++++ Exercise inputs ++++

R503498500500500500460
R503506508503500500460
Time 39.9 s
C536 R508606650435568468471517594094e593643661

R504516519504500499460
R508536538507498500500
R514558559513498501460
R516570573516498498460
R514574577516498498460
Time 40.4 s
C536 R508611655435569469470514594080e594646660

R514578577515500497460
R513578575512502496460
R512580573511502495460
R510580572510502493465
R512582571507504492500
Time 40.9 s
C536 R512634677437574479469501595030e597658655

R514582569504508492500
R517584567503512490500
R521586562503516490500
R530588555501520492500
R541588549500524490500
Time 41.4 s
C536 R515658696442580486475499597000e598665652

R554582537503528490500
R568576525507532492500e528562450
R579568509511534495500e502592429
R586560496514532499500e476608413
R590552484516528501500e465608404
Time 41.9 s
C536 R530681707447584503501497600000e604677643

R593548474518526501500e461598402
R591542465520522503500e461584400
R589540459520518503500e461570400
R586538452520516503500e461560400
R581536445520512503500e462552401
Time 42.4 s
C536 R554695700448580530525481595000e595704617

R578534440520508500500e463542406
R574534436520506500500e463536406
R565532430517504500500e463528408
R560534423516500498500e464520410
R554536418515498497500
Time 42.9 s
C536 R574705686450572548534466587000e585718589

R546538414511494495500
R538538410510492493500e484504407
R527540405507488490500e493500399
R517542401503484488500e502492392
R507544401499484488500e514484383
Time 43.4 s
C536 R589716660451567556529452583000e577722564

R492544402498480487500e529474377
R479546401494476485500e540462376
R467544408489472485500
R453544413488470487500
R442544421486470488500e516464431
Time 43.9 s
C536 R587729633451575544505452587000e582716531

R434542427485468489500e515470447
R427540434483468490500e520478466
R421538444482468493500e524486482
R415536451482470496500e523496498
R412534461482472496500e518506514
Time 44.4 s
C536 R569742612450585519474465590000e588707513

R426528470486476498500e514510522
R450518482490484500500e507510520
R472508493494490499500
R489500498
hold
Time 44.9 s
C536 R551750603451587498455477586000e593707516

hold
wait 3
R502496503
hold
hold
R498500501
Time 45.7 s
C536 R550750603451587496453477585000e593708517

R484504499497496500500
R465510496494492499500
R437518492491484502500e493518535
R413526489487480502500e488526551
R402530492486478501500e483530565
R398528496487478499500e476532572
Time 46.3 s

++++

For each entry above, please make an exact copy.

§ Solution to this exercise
R503498500500500500460
R503506508503500500460
Time 39.9 s
C536 R508606650435568468471517594094e593643661

R504516519504500499460
R508536538507498500500
R514558559513498501460
R516570573516498498460
R514574577516498498460
Time 40.4 s
C536 R508611655435569469470514594080e594646660

R514578577515500497460
R513578575512502496460
R512580573511502495460
R510580572510502493465
R512582571507504492500
Time 40.9 s
C536 R512634677437574479469501595030e597658655

R514582569504508492500
R517584567503512490500
R521586562503516490500
R530588555501520492500
R541588549500524490500
Time 41.4 s
C536 R515658696442580486475499597000e598665652

R554582537503528490500
R568576525507532492500e528562450
R579568509511534495500e502592429
R586560496514532499500e476608413
R590552484516528501500e465608404
Time 41.9 s
C536 R530681707447584503501497600000e604677643

R593548474518526501500e461598402
R591542465520522503500e461584400
R589540459520518503500e461570400
R586538452520516503500e461560400
R581536445520512503500e462552401
Time 42.4 s
C536 R554695700448580530525481595000e595704617

R578534440520508500500e463542406
R574534436520506500500e463536406
R565532430517504500500e463528408
R560534423516500498500e464520410
R554536418515498497500
Time 42.9 s
C536 R574705686450572548534466587000e585718589

R546538414511494495500
R538538410510492493500e484504407
R527540405507488490500e493500399
R517542401503484488500e502492392
R507544401499484488500e514484383
Time 43.4 s
C536 R589716660451567556529452583000e577722564

R492544402498480487500e529474377
R479546401494476485500e540462376
R467544408489472485500
R453544413488470487500
R442544421486470488500e516464431
Time 43.9 s
C536 R587729633451575544505452587000e582716531

R434542427485468489500e515470447
R427540434483468490500e520478466
R421538444482468493500e524486482
R415536451482470496500e523496498
R412534461482472496500e518506514
Time 44.4 s
C536 R569742612450585519474465590000e588707513

R426528470486476498500e514510522
R450518482490484500500e507510520
R472508493494490499500
R489500498
hold
Time 44.9 s
C536 R551750603451587498455477586000e593707516

hold
wait 3
R502496503
hold
hold
R498500501
Time 45.7 s
C536 R550750603451587496453477585000e593708517

R484504499497496500500
R465510496494492499500
R437518492491484502500e493518535
R413526489487480502500e488526551
R402530492486478501500e483530565
R398528496487478499500e476532572
Time 46.3 s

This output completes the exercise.